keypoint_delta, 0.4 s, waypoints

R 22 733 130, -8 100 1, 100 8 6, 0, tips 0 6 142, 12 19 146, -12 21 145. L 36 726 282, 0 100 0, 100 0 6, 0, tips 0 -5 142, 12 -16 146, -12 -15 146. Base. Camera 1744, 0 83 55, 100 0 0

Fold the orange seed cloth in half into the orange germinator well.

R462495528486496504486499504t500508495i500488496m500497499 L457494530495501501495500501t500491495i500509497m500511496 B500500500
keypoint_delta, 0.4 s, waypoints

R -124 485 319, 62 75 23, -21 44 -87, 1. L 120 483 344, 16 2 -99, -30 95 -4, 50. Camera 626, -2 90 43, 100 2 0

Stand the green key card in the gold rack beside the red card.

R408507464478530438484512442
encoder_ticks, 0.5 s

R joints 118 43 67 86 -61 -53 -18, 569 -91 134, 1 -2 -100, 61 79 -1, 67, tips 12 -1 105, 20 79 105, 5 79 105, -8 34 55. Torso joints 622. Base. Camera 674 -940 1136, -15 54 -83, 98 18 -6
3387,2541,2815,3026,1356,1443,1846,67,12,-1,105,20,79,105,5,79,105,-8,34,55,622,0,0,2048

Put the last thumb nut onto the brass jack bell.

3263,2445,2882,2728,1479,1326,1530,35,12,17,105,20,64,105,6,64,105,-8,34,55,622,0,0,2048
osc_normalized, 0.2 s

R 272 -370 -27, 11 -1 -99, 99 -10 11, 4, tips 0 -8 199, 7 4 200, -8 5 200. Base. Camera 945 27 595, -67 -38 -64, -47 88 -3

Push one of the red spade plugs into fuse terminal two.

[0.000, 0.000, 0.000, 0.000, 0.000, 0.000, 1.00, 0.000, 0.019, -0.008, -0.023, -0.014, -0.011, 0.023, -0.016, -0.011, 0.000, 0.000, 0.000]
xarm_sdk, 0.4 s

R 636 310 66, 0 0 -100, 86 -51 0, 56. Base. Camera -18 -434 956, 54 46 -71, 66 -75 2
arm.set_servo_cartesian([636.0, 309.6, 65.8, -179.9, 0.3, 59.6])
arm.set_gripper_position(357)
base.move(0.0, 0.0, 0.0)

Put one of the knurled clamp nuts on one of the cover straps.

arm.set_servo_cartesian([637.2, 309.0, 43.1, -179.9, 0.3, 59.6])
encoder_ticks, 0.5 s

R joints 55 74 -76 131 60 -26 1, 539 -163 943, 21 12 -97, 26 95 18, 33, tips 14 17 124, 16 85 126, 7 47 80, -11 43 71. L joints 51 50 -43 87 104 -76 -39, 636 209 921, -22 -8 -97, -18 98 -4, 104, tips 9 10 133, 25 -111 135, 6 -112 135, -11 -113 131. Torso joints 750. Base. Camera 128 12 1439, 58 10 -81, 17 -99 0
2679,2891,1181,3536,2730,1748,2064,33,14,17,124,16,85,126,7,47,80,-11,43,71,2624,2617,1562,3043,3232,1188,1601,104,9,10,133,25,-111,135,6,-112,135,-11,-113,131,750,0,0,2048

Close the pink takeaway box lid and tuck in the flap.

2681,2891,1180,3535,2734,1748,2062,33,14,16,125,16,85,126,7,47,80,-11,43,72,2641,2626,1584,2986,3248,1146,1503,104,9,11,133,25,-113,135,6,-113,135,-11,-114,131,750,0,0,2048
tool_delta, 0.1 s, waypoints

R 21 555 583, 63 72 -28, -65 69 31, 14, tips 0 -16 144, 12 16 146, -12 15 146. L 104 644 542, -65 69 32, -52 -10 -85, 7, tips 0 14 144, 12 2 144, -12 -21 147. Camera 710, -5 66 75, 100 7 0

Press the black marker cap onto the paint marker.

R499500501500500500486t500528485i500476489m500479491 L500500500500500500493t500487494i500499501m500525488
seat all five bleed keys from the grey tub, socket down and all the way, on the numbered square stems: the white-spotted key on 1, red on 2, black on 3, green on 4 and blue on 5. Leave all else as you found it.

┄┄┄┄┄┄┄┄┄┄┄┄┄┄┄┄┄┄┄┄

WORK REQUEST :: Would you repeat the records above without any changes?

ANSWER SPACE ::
keypoint_delta, 0.4 s, waypoints

R 22 733 130, -8 100 1, 100 8 6, 0, tips 0 6 142, 12 19 146, -12 21 145. L 36 726 282, 0 100 0, 100 0 6, 0, tips 0 -5 142, 12 -16 146, -12 -15 146. Base. Camera 1744, 0 83 55, 100 0 0

Fold the orange seed cloth in half into the orange germinator well.

R462495528486496504486499504t500508495i500488496m500497499 L457494530495501501495500501t500491495i500509497m500511496 B500500500
keypoint_delta, 0.4 s, waypoints

R -124 485 319, 62 75 23, -21 44 -87, 1. L 120 483 344, 16 2 -99, -30 95 -4, 50. Camera 626, -2 90 43, 100 2 0

Stand the green key card in the gold rack beside the red card.

R408507464478530438484512442
encoder_ticks, 0.5 s

R joints 118 43 67 86 -61 -53 -18, 569 -91 134, 1 -2 -100, 61 79 -1, 67, tips 12 -1 105, 20 79 105, 5 79 105, -8 34 55. Torso joints 622. Base. Camera 674 -940 1136, -15 54 -83, 98 18 -6
3387,2541,2815,3026,1356,1443,1846,67,12,-1,105,20,79,105,5,79,105,-8,34,55,622,0,0,2048

Put the last thumb nut onto the brass jack bell.

3263,2445,2882,2728,1479,1326,1530,35,12,17,105,20,64,105,6,64,105,-8,34,55,622,0,0,2048
osc_normalized, 0.2 s

R 272 -370 -27, 11 -1 -99, 99 -10 11, 4, tips 0 -8 199, 7 4 200, -8 5 200. Base. Camera 945 27 595, -67 -38 -64, -47 88 -3

Push one of the red spade plugs into fuse terminal two.

[0.000, 0.000, 0.000, 0.000, 0.000, 0.000, 1.00, 0.000, 0.019, -0.008, -0.023, -0.014, -0.011, 0.023, -0.016, -0.011, 0.000, 0.000, 0.000]
xarm_sdk, 0.4 s

R 636 310 66, 0 0 -100, 86 -51 0, 56. Base. Camera -18 -434 956, 54 46 -71, 66 -75 2
arm.set_servo_cartesian([636.0, 309.6, 65.8, -179.9, 0.3, 59.6])
arm.set_gripper_position(357)
base.move(0.0, 0.0, 0.0)

Put one of the knurled clamp nuts on one of the cover straps.

arm.set_servo_cartesian([637.2, 309.0, 43.1, -179.9, 0.3, 59.6])
encoder_ticks, 0.5 s

R joints 55 74 -76 131 60 -26 1, 539 -163 943, 21 12 -97, 26 95 18, 33, tips 14 17 124, 16 85 126, 7 47 80, -11 43 71. L joints 51 50 -43 87 104 -76 -39, 636 209 921, -22 -8 -97, -18 98 -4, 104, tips 9 10 133, 25 -111 135, 6 -112 135, -11 -113 131. Torso joints 750. Base. Camera 128 12 1439, 58 10 -81, 17 -99 0
2679,2891,1181,3536,2730,1748,2064,33,14,17,124,16,85,126,7,47,80,-11,43,71,2624,2617,1562,3043,3232,1188,1601,104,9,10,133,25,-111,135,6,-112,135,-11,-113,131,750,0,0,2048

Close the pink takeaway box lid and tuck in the flap.

2681,2891,1180,3535,2734,1748,2062,33,14,16,125,16,85,126,7,47,80,-11,43,72,2641,2626,1584,2986,3248,1146,1503,104,9,11,133,25,-113,135,6,-113,135,-11,-114,131,750,0,0,2048
tool_delta, 0.1 s, waypoints

R 21 555 583, 63 72 -28, -65 69 31, 14, tips 0 -16 144, 12 16 146, -12 15 146. L 104 644 542, -65 69 32, -52 -10 -85, 7, tips 0 14 144, 12 2 144, -12 -21 147. Camera 710, -5 66 75, 100 7 0

Press the black marker cap onto the paint marker.

R499500501500500500486t500528485i500476489m500479491 L500500500500500500493t500487494i500499501m500525488
seat all five bleed keys from the grey tub, socket down and all the way, on the numbered square stems: the white-spotted key on 1, red on 2, black on 3, green on 4 and blue on 5. Leave all else as you found it.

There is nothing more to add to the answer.